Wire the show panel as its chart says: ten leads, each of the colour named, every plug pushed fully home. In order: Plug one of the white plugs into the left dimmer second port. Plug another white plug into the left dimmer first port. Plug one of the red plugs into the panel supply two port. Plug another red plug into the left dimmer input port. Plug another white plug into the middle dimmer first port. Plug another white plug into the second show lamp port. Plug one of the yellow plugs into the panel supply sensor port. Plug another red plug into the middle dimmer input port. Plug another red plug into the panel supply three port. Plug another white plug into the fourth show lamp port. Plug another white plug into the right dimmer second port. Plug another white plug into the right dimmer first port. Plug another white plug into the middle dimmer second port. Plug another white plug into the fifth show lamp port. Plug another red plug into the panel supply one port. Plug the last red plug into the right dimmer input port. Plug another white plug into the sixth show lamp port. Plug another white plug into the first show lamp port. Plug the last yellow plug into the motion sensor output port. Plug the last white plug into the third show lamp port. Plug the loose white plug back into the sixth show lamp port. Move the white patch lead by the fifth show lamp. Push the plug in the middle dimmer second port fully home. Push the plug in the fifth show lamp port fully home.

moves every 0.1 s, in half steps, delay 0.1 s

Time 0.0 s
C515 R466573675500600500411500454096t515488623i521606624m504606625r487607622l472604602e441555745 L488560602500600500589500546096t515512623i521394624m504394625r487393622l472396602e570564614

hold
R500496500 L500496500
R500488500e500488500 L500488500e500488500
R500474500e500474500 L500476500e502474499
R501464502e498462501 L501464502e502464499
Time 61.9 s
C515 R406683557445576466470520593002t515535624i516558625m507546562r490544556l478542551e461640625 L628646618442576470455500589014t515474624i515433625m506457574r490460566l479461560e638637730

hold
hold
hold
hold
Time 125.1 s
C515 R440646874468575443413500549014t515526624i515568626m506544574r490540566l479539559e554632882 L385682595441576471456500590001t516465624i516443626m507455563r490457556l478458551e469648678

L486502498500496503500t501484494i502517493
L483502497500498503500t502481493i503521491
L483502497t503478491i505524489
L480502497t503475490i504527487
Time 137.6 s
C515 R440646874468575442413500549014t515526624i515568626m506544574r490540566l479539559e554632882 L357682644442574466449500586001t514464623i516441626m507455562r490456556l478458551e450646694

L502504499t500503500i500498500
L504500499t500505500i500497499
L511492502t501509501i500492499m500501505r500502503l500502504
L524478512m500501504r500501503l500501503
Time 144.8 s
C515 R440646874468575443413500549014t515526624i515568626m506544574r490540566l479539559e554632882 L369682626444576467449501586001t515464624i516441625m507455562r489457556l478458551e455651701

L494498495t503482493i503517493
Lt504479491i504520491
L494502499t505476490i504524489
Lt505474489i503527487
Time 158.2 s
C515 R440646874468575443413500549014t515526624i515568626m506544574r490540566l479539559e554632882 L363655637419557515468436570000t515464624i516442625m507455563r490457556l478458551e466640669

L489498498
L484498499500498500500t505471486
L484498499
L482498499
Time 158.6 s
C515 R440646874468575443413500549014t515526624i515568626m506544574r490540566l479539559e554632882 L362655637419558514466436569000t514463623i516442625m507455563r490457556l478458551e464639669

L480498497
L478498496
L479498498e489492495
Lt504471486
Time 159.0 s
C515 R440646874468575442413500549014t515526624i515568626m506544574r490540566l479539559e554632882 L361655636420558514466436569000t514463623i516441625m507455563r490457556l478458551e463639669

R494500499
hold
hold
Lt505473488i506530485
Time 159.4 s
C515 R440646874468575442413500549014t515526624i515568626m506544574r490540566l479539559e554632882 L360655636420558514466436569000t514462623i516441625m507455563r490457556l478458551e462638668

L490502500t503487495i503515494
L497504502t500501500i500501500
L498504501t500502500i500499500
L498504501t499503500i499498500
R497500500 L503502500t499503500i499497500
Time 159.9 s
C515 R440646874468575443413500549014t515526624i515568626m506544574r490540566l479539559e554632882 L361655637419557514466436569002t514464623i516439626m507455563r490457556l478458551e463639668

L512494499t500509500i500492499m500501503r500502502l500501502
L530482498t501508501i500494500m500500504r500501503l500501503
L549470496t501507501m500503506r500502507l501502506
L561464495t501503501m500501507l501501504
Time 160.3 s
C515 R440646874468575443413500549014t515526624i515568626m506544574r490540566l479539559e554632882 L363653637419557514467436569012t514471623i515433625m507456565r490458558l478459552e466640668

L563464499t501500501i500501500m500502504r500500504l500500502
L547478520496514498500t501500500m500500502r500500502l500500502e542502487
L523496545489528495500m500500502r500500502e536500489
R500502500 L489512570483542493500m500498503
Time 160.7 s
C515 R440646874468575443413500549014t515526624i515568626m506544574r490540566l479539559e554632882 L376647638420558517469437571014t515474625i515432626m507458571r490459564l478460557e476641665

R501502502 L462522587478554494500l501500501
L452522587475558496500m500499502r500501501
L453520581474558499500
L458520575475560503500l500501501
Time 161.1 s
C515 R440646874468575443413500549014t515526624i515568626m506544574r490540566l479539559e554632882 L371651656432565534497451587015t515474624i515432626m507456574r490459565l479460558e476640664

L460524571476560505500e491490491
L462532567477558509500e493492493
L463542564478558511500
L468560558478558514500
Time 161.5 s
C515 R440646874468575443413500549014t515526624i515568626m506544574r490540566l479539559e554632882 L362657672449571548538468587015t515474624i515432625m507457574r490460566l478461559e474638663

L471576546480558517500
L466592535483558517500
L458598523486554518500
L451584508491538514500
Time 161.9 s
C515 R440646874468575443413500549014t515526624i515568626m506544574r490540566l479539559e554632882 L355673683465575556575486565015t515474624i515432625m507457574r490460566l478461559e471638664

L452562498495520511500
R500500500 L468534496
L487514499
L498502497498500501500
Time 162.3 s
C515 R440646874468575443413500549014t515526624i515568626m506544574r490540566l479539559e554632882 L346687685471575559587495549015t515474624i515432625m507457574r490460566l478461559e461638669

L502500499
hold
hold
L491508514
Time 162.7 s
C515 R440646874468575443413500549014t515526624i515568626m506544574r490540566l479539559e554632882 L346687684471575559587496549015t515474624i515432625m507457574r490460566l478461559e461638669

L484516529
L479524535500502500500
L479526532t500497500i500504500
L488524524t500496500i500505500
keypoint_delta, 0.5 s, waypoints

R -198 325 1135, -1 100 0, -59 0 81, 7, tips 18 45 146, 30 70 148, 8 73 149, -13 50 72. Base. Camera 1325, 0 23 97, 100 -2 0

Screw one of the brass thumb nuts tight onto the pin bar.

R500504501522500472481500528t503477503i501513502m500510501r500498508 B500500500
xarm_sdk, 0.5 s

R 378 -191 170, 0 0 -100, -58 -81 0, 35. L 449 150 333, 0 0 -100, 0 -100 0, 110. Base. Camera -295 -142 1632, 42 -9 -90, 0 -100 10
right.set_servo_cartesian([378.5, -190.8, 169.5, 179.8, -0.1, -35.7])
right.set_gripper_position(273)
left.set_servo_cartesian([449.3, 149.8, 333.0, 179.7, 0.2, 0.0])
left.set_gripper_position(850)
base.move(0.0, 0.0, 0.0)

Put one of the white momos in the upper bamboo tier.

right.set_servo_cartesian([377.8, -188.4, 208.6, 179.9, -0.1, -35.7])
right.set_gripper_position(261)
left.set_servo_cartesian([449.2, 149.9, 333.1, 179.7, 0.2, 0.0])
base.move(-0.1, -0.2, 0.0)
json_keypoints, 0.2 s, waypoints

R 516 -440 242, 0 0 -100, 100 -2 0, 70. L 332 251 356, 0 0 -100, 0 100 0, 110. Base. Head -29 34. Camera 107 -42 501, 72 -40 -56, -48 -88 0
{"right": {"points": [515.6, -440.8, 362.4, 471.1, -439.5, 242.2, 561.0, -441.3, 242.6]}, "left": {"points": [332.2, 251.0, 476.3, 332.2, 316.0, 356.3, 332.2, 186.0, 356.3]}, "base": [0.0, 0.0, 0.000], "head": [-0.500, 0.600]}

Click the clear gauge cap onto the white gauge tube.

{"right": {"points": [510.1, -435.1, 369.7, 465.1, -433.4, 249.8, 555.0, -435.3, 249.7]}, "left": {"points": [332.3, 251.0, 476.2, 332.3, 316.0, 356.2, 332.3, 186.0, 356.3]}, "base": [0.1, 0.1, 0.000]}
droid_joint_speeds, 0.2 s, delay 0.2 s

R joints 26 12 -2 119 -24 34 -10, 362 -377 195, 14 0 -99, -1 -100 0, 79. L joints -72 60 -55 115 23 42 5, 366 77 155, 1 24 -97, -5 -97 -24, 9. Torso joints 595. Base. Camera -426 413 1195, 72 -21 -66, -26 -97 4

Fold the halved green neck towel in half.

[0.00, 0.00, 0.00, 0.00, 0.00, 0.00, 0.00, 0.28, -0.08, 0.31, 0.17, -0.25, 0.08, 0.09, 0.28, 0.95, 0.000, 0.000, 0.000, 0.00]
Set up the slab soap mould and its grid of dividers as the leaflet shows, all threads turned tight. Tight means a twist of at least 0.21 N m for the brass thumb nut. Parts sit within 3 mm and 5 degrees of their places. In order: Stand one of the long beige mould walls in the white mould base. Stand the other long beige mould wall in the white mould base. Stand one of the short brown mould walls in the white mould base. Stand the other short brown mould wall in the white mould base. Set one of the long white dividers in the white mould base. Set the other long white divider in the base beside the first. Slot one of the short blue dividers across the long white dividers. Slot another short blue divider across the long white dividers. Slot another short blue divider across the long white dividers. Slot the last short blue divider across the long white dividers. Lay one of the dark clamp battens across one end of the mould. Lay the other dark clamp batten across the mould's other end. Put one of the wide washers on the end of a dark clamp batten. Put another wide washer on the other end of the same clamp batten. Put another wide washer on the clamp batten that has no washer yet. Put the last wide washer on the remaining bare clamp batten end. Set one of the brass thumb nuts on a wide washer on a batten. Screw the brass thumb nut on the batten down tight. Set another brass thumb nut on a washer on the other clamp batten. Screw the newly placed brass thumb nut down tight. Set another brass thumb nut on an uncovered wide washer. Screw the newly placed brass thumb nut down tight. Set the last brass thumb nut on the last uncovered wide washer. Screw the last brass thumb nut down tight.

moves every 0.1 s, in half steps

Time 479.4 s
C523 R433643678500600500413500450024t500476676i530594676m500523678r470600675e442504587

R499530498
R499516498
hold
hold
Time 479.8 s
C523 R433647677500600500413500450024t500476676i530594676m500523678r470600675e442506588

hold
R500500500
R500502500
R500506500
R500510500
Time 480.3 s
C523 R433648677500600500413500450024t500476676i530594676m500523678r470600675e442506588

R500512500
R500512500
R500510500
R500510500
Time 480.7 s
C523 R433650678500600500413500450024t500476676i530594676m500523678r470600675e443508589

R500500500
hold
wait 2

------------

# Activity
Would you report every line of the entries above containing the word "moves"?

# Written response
moves every 0.1 s, in half steps, delay 0.1 s
moves every 0.1 s, in half steps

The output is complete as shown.